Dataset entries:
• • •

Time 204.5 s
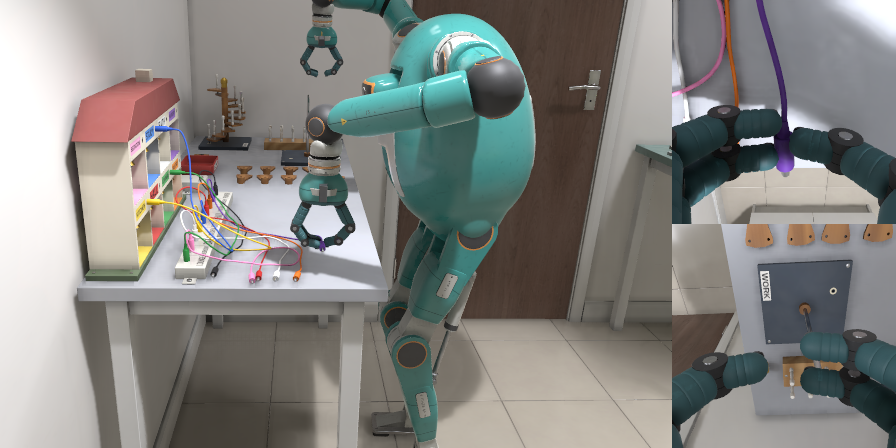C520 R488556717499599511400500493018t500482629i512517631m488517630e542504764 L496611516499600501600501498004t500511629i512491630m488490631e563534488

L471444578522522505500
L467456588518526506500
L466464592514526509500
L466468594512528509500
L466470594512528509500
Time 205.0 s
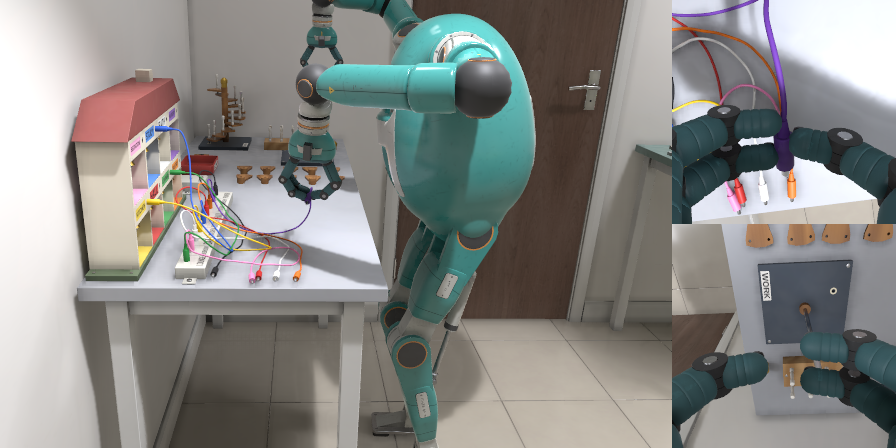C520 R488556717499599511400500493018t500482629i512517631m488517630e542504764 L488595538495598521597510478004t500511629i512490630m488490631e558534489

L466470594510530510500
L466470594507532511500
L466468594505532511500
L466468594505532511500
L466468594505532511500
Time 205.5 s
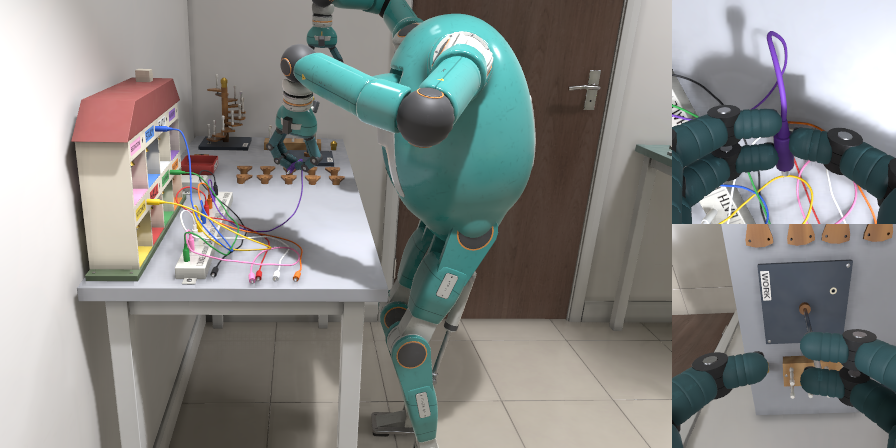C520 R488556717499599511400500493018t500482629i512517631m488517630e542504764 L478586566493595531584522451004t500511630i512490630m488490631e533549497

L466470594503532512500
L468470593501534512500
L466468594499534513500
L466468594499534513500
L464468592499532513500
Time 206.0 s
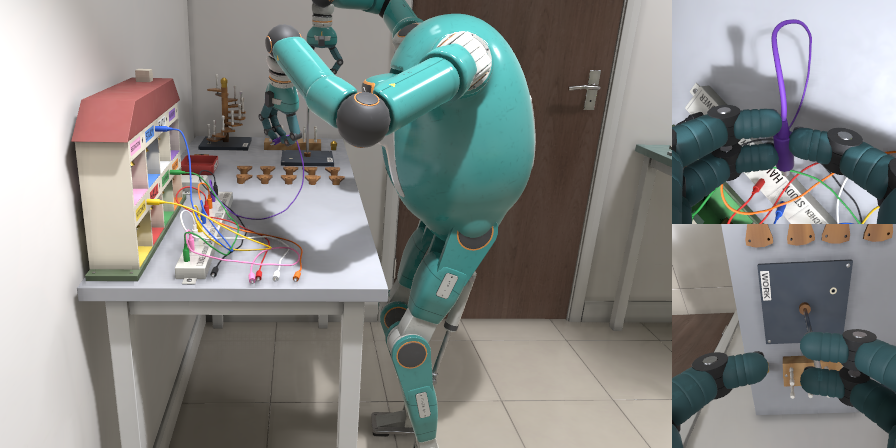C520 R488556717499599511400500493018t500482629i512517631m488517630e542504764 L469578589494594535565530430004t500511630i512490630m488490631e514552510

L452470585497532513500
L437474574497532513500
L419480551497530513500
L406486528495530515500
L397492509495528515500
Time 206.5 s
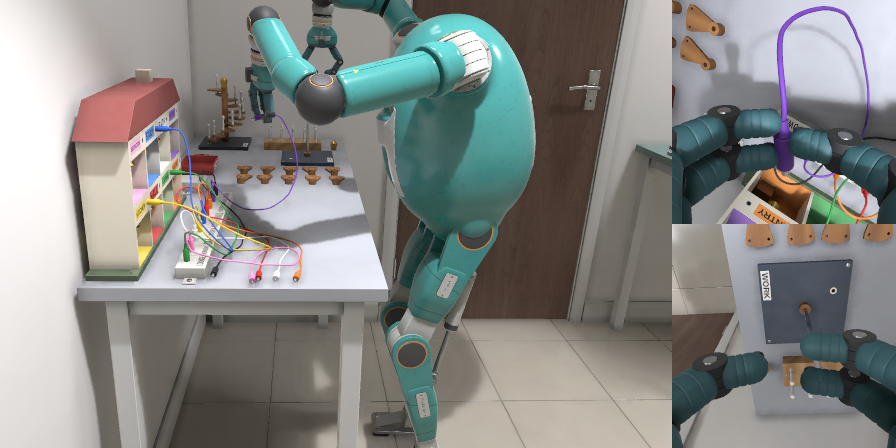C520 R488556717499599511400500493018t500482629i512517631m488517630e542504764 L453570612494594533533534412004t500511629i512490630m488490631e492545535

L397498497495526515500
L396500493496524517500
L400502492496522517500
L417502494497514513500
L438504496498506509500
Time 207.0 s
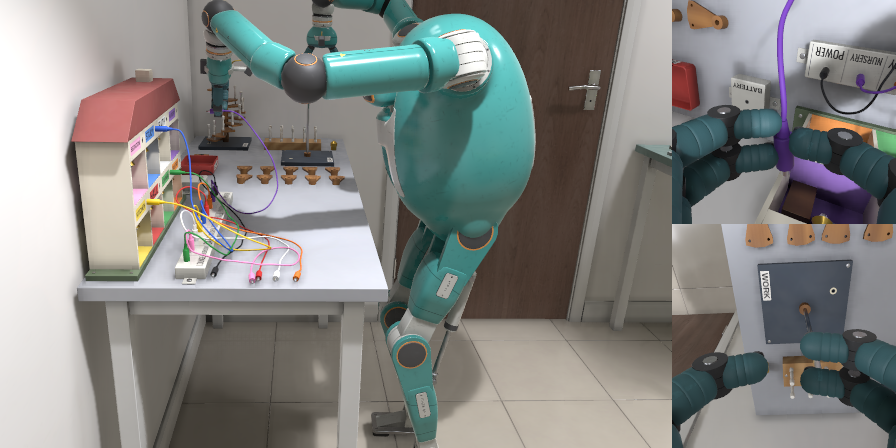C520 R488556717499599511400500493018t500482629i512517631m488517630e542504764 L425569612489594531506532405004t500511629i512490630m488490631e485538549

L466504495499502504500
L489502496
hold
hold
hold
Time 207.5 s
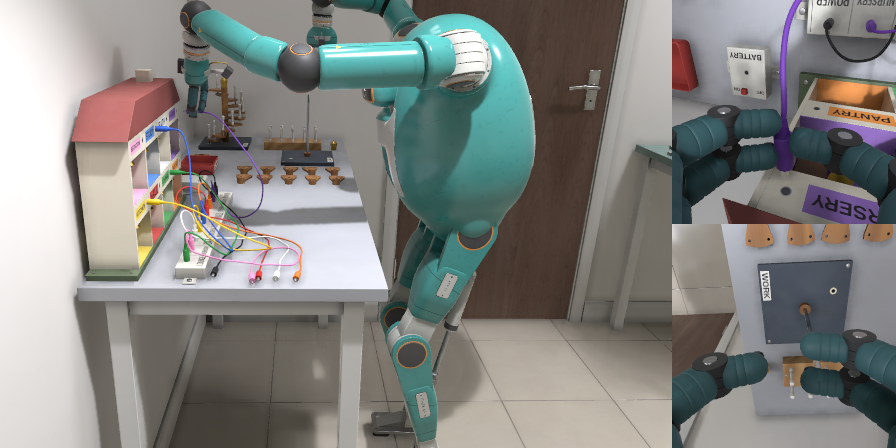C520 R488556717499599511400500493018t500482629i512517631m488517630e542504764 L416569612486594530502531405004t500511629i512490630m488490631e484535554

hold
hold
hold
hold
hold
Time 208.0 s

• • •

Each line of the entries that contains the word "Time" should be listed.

Time 204.5 s
Time 205.0 s
Time 205.5 s
Time 206.0 s
Time 206.5 s
Time 207.0 s
Time 207.5 s
Time 208.0 s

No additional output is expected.